The list of schools, which spans the city and includes wealthy areas near downtown and on the far Northwest Side, suggests the school district did not employ the same neighborhood-by-neighborhood expansion strategy as in the past. The list also includes two magnet schools. 

Families at Hampton have long clamored for a pre-kindergarten classroom, Principal Zaneta Abdul-Ahad said. About half of the school’s population is black and the other half is Latino, with a sizable contingent of English learners and several classrooms for students with autism and other special needs. More than 90% of Hampton’s 480 students qualify for subsidized meals, a measure of poverty. 

“We’ve been hearing from families about pre-K for years,” Abdul-Ahad said. 

The school offered a half-day early childhood program. But amid lackluster participation, Abdul-Ahad made the tough decision in 2013 to close it as she juggled competing needs, such as addressing large class sizes in some grades. Today, she calls that decision “a rookie mistake.” 

More recently, as awareness grew of the importance of early learning, parents pushed for launching a full-day program. Starting in fall, Hampton will have two full-day classes.

To make up for its scaled-back plans next school year, Bolton, the spokeswoman for Chicago Public Schools, said that the district will double up on its expansion in the fall of 2021 and that the more than 50 classrooms delayed this year will open then. 

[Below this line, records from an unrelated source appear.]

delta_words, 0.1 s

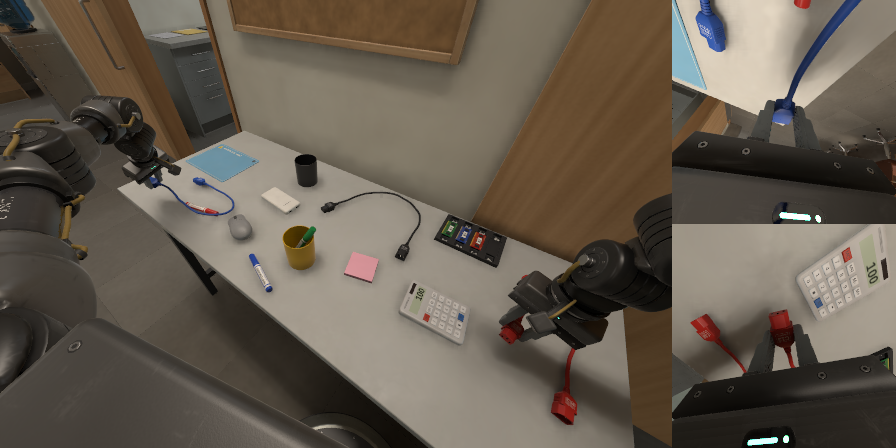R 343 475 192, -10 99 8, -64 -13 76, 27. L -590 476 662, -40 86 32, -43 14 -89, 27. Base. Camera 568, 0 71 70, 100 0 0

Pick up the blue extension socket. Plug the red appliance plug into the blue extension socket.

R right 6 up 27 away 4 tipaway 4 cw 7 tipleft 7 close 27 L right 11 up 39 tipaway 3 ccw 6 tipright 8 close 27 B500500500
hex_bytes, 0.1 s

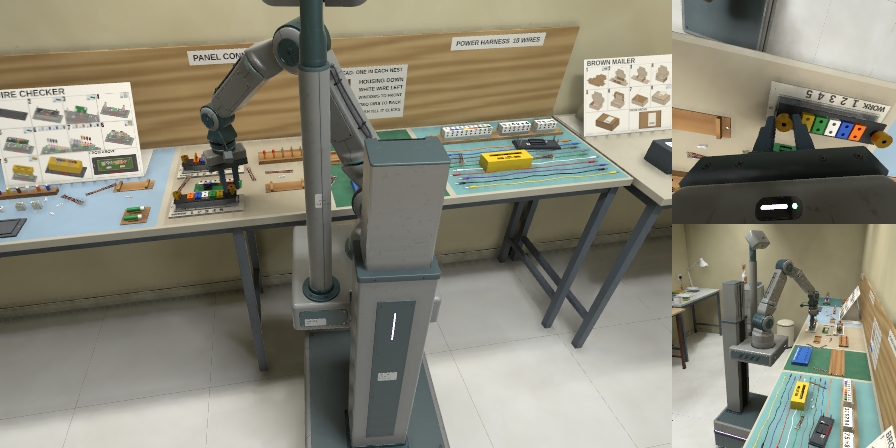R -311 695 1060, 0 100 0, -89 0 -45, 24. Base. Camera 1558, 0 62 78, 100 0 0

In all, the city projects it needs 370 more classrooms, she said. It’s not certain which neighborhoods will get those added preschool seats.

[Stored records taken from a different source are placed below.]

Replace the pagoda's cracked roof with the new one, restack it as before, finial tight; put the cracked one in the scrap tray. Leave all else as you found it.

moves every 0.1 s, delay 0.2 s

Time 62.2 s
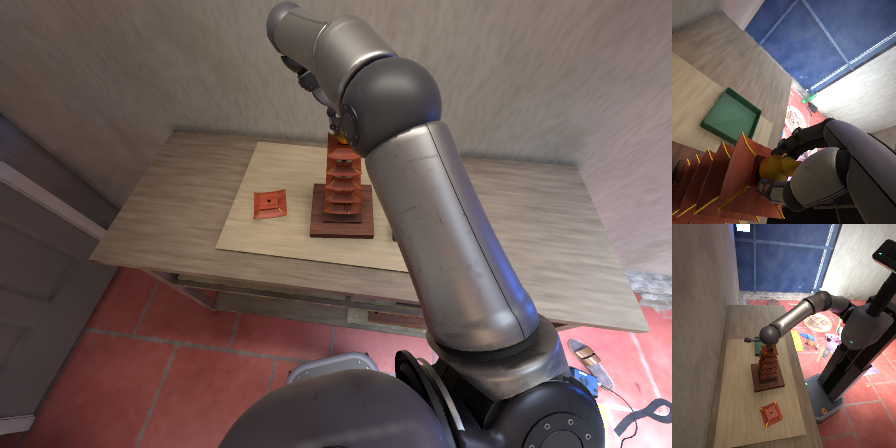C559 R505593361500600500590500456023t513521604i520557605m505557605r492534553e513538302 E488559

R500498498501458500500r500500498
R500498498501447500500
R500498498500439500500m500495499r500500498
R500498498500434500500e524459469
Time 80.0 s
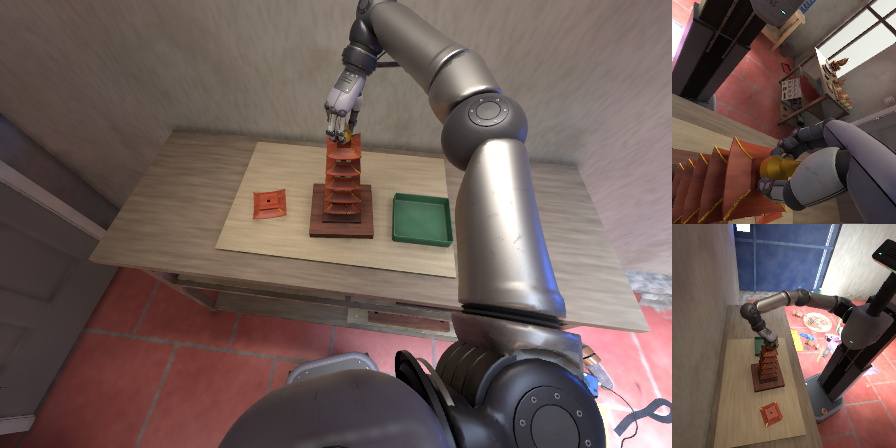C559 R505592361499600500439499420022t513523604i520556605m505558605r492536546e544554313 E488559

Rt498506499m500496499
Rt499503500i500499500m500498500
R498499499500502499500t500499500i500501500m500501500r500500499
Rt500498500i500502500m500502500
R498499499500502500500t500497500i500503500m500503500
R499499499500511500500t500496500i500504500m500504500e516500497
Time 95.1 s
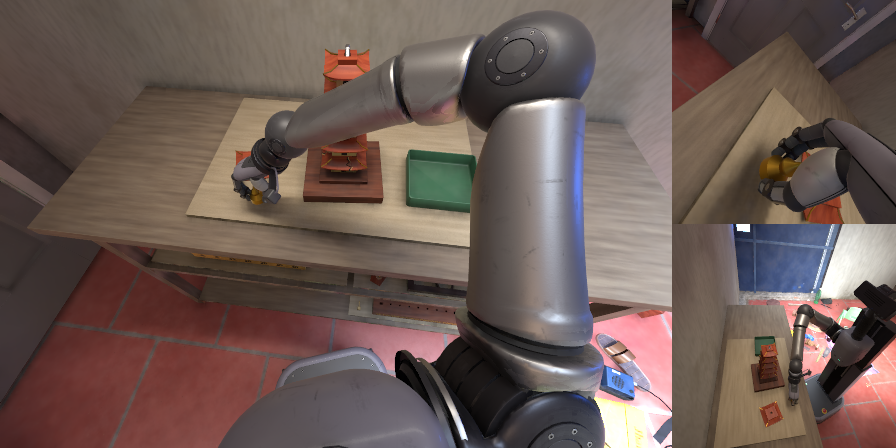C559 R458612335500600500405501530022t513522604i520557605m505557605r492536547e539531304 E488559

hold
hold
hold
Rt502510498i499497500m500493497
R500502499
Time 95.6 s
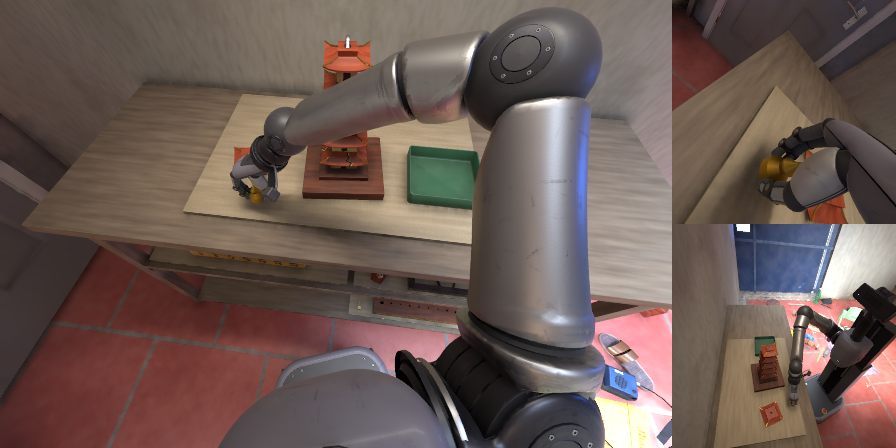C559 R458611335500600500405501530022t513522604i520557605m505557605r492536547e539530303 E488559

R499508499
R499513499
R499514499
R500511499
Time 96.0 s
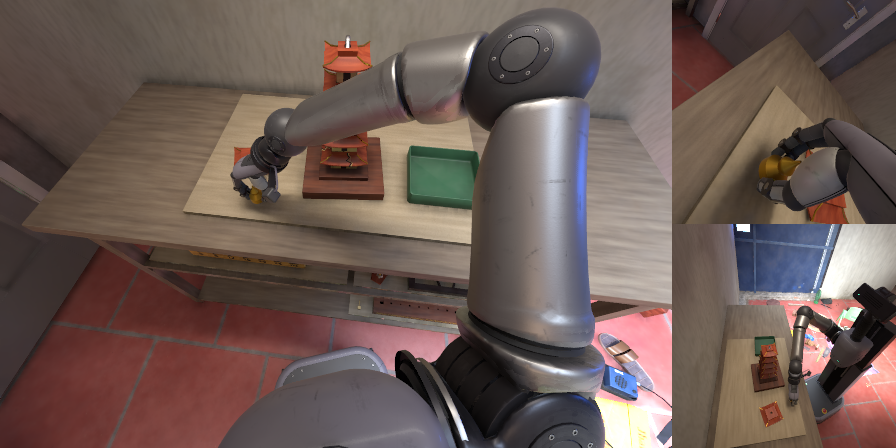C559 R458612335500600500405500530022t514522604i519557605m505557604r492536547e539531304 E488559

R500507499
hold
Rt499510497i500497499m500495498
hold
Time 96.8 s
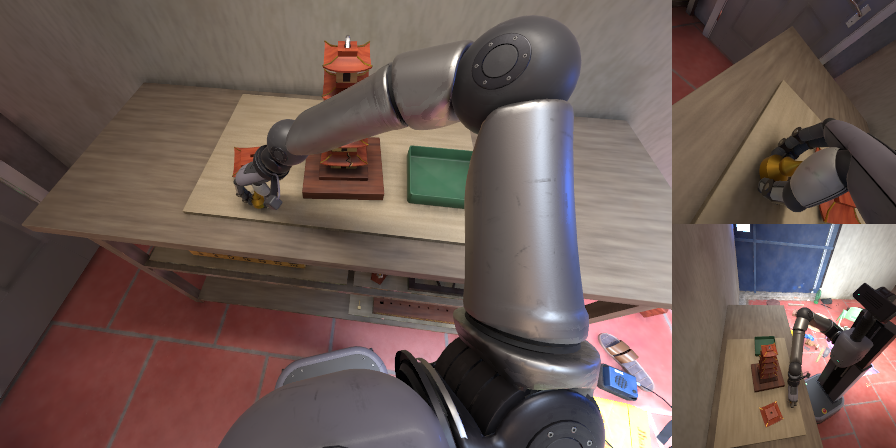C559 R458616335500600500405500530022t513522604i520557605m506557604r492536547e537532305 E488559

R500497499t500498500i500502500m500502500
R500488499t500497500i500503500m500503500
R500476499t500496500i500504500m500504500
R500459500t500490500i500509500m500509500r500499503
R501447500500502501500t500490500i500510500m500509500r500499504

Where to put those classrooms and how many each neighborhood needs has been an ongoing question in Chicago’s early education community. In the city, preschool services are split between the public school district and a city department that oversees programs for families and handles the bulk of the grantmaking for community providers and nonprofits. 

The split roles have complicated the universal pre-K rollout.

The district recently announced it has hired a new early education chief, Bryan Stokes, formerly of Illinois Action for Children and the governor’s office, to replace the former chief, Michael Abello, who departed at the end of 2019. Stokes is supposed to start this month.

Mila Koumpilova contributed reporting.